獄内の様子を示すアート作品、詩と思われる作品、逮捕・拘留された人々の政治的抵抗、囚人の家族と逮捕後の結末に関する説明の展示もある(ドイツ語のみ)。
「黙祷の部屋」ではソビエト軍事裁判で死刑判決を受け、ソ連で処刑された人々が紹介されている。
ソ連占領時代の監獄を見ると、Stasi・ソ連共同監獄はまるで学生寮と思えるほど、明らかに前者のほうが地獄だとわかる。
考察
私が最初にドレスデンに興味を持ったきっかけは、ロシアのプーチン大統領がKGB勤務時代にドレスデンに駐在したからだった。私は世界の政治家の言動に関心があり、どう見てもプーチン氏のほうがバイデン氏やトランプ氏よりもはるかに頭がよさそうに思える。

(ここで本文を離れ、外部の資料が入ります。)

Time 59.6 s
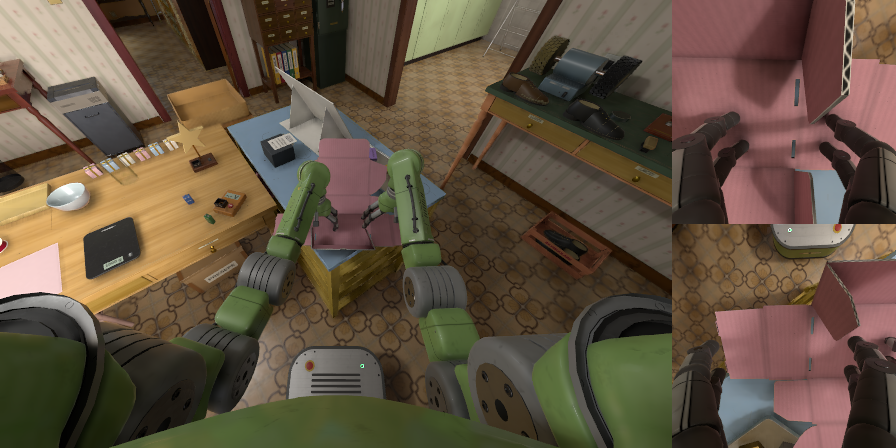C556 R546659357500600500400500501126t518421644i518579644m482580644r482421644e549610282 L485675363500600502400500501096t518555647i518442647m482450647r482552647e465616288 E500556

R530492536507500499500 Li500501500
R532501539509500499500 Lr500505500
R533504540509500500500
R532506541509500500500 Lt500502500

2023年6月15日付のLos Angeles Timesに彼のドレスデン時代を詳述した記事がある。
記事はこの記念館にも言及しているが、"a museum and memorial to Stasi victims"としか書かれていない。どう見てもソ連占領下の監獄のほうがStasiとの共同運営よりも深刻な状態であり、黙祷の部屋で紹介されているのはソビエト軍事裁判で死刑判決を受けてソ連で処刑された人々である。それこそが同記念館を"The Bautzner Strasse Memorial in Dresden"と英語表記している大きな理由だろう。にもかかわらず、LA Times記事はそこがすっぽり抜け落ちており、訪れた者としてはかなり違和感がある。
その理由として、米国はソ連とともに連合国としてドイツを占領し、ソ連による人権問題や軍事裁判の結果が、米国の責任問題にも波及する可能性を恐れたからではないだろうか。

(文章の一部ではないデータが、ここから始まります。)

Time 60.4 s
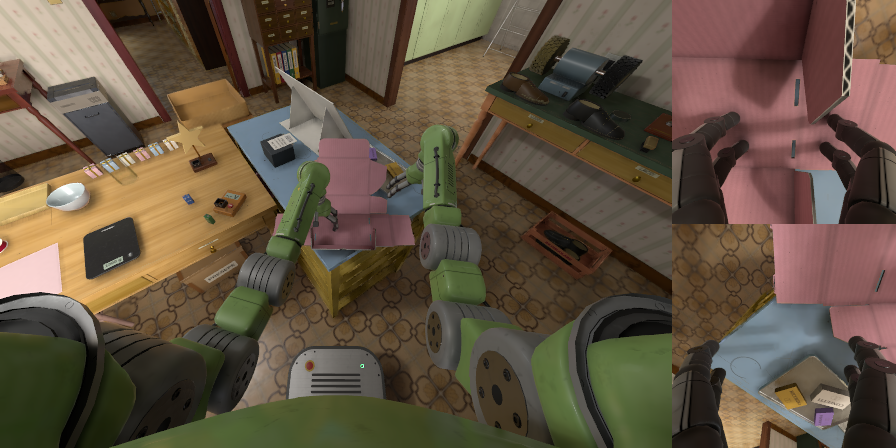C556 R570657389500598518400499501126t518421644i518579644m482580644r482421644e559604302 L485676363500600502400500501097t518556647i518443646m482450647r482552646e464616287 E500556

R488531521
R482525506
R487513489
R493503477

いずれにせよ、書物や記事、テレビ番組などは発信者側のバイアスや意図に引きずられて認識を操作される可能性があり、あらためて現地に足を運ぶことの重要性を実感した。
ものすごく重苦しい訪問であり、最後に英語案内書を受付の男性に返却した際に、言葉にできなくても、お互いの表情から伝わる共通した思いを感じた。

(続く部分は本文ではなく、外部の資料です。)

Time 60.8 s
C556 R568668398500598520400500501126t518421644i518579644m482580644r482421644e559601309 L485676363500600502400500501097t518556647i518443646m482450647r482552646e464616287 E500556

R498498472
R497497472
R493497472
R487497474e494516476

それと同時に、これほど苦難に満ちた史実を忠実に残し、占領下の人権侵害に立ち向かった人々を思う場を提供しているドイツという国に対して、あらためて敬意の念を抱いた。
もともとドレスデンは1泊の予定だったが、もっと詳しく気が済むまで探訪してみたくなり5泊6日に延長した。今回の欧州1カ月旅行はコロナ規制や天候、久しぶりの海外旅行で疲れる可能性などを考慮し、現地に着いてから先の予約を入れて行くフレキシブルな形にしていた。
こうして自分の興味を思う存分、追求できるのは一人旅の醍醐味である。